UK Copyright Not Extended

This is great news. Unlike in the States, where our government has ignored the intent of our Founding Fathers and continued to extend copyright indefinitely, over in the United Kingdom where copyright currently expires after 50 years, an independent review is recommending that the terms are not extended to 95 years, much to the dismay of Cliff Richard and the British Phonographic Industry who have been battling for the extension.

Get prepared for a flood of cheapo imports of all your favorite 50s music!

Via bb.

8 thoughts on “UK Copyright Not Extended”

  1. While I am theoretically in favor of this sort of thing, especially regarding copyrights held by corporations, I wonder if this means that EMI can release remastered Beatles recordings without passing down the profit to the songwriters?

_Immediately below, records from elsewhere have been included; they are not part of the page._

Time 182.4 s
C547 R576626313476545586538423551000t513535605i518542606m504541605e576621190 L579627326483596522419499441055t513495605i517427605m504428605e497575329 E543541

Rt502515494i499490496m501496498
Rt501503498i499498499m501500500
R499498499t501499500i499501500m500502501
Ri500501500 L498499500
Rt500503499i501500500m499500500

Sure, they wouldn’t hold exclusivity over the material anymore (and that’s a good thing) but they are still the label of record for the Beatles and have the most backlogged material so they hold an advantage over anybody else releasing Beatle comps. So can they do that and not pass on the profits?

  2. Or is that the difference between copyright and publishing? Will labels still need to pay publishing fees on works where the songwriter is still living? Maybe that’s the difference?

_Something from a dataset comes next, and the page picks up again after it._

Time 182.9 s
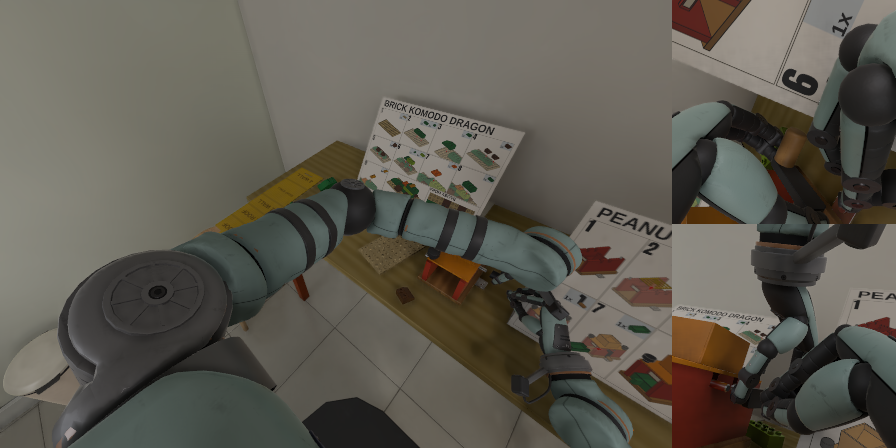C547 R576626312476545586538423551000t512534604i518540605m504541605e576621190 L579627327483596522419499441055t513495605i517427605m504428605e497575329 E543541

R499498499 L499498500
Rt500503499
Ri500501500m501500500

  3. As far as I understand it, any label can release stuff that’s in the public domain without passing along royalties. If Ringo’s hurting for money, he can release a Beatles comp on his own label!

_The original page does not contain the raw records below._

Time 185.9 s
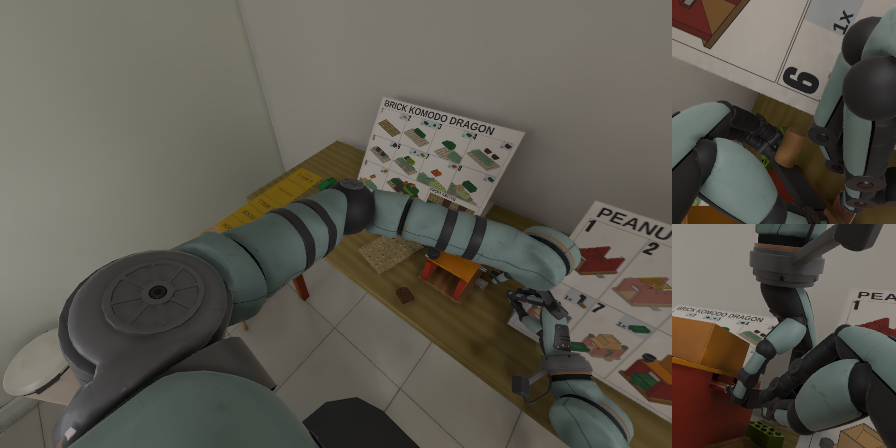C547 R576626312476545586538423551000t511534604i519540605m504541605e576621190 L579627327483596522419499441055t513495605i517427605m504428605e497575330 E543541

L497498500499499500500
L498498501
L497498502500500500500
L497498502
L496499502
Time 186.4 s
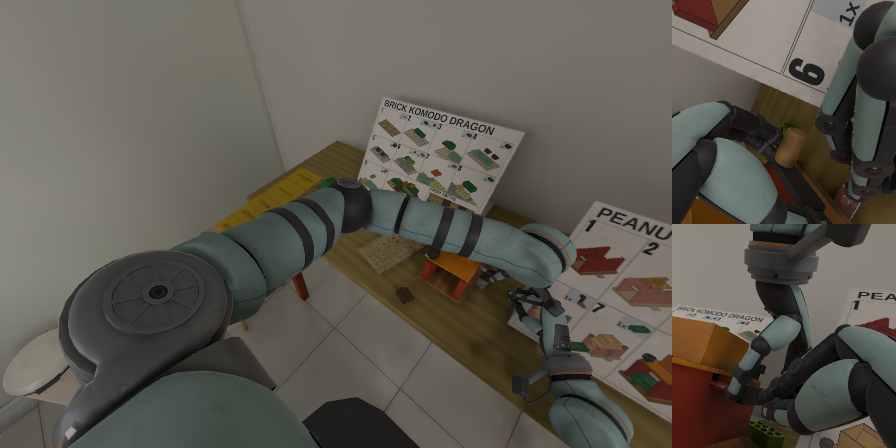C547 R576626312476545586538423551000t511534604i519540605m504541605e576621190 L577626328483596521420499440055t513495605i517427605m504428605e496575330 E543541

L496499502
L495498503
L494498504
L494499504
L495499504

    The copyright holders have been making money on this stuff for 50 years. The popular artists have made plenty of money already, and the unpopular artists weren’t making any money anyhow.

    So at least we’ll be able to buy 6-disc boxes from JSP Records for $30. I can’t wait!

    And think of all the weird, obscure, niche stuff that will get the Rhino treatment…

  4. Oh, absolutely. Again, I’m all for limiting copyright. I was just wondering if that meant EMI could release deluxe boxsets forever and never again have to pass on the profits to the artists who recorded the music–be they Beatles or otehrwise.

  5. What am I missing here? Why are creative people held to a different standard than say, car manufacturers? In other words, when was the last time you heard “Hey, Ford’s made plenty of money on the automobile patent, they should give it up now”? Never, right? So, why should songwriters be victims of this unjust standard? Record companies wanna rip you off and the public just wants your shit for free. Enough, already! Jeez…

  6. Kiko, what you’re missing is some basic knowledge about copyright and patent law. Patents are different from copyrights. In fact, patents expire after only 20 years:

    “The term of the patent shall be generally 20 years from the date on which the application for the patent was filed in the United States…. A maintenance fee is due 3 1/2, 7 1/2 and 11 1/2 years after the original grant for all patents issuing from the applications filed on and after December 12, 1980. The maintenance fee must be paid at the stipulated times to maintain the patent in force. After the patent has expired anyone may make, use, offer for sale, or sell or import the invention without permission of the patentee, provided that matter covered by other unexpired patents is not used. The terms may be extended for certain pharmaceuticals and for certain circumstances as provided by law.”